What downloading Snapchat taught me about meeting prep


Set the Agenda:
Quality Meetings Don't Just Happen

A newsletter from Jess Britt Consulting

In this week's newsletter

  • Why I downloaded an app I swore I’d never use and what it taught me about meeting prep
  • Q&A: I want to use a warm-up question, but that won’t work in my company culture. What can I do?
  • Warm-up and check-out questions you can use this week
  • Weekly bird break

A baby was born in my extended family last year. I wanted updates and I was not getting them frequently. I asked more directly. I suggested approaches that worked with other friends and family (apps and shared albums), but photos were still slow to come.

Then I paid attention to what was already working. Updates were flowing every day on Snapchat, an app more popular with people younger than I. I cringed and then I downloaded it…and now I’m in better touch with my family than ever.

I don’t know about you, but I’ve gotten similarly frustrated over meeting prep before:

  • Why didn’t anyone read the pre-work?
  • I asked for agenda items by Friday. Why didn’t anyone reply?
  • The project tracker should be updated before our meeting. Why is it blank?
  • Why isn’t anyone prepared to speak to their data in this meeting?

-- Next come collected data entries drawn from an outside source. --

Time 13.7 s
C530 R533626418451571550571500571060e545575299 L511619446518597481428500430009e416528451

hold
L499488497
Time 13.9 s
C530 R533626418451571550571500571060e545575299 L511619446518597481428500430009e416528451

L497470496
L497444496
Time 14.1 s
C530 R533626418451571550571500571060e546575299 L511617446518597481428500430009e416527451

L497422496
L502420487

This is when I take a deep breath and channel my inner Brené Brown and remind myself: “I’m here to get it right, not be right.”

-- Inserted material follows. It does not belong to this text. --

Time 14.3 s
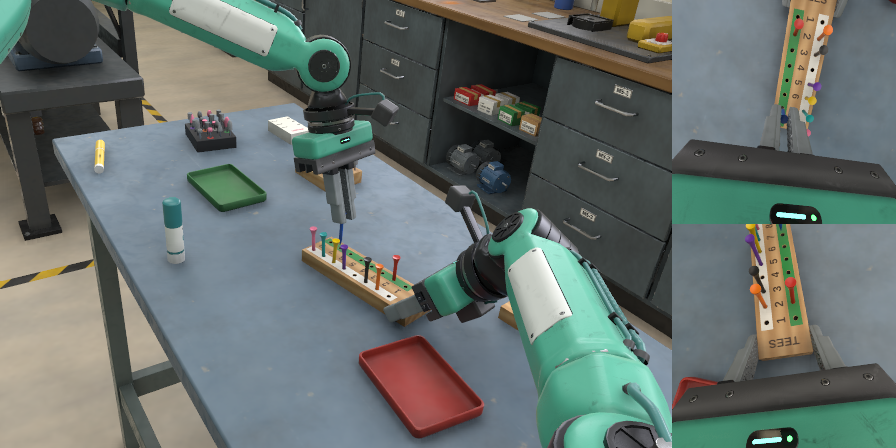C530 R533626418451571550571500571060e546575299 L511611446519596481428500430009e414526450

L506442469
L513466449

What is the purpose behind my ask?

What might be getting in the way?

How might I meet people where they already are?

Examples I’ve seen work:

  • Replace a project tracker with a biweekly automated Slack thread that auto-asks the team to share accomplishments and priorities. Skim together at the start of the meeting and open it up for Q&A.
  • Instead of expecting people to review a dashboard in advance, save filtered dashboard views for each team member and drop quick links with their names directly into the agenda for easy reference.
  • Crowdsource agenda items in the moment and ask people to self-rate urgency and importance on a clear scale.
  • Swap pre-reading for a voice memo or AI-generated audio overview. Encourage listening at 2x speed on a walk.

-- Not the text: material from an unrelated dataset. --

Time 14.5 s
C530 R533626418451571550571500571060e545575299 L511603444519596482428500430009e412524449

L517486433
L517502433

Pay attention to where you're thinking "they should..." and ask yourself

How might I creatively meet people where they are?

Maybe you'll find your team's version of what Snapchat did for my family.

Meeting Minute

Delivered every Monday so you don't have to get creative before 9 AM

Use these to start and end your meetings this week

Warm-up question

What's your preferred way of taking in new information?

If you want to meet people where they are, you need to know where they are! This question can help team members get a better sense of each other's preferences. If everyone says reading and no one says podcasts, you may not want to send a podcast as pre-work.

Check-out question

What's one topic we didn't get to today that you'd like us to tackle in a future meeting?

Take advantage of a captive audience to start planning next week’s agenda, instead of asking people to contribute asynchronously and getting crickets in return.

Want to brainstorm ways to meet people where they are? Come to my office hours!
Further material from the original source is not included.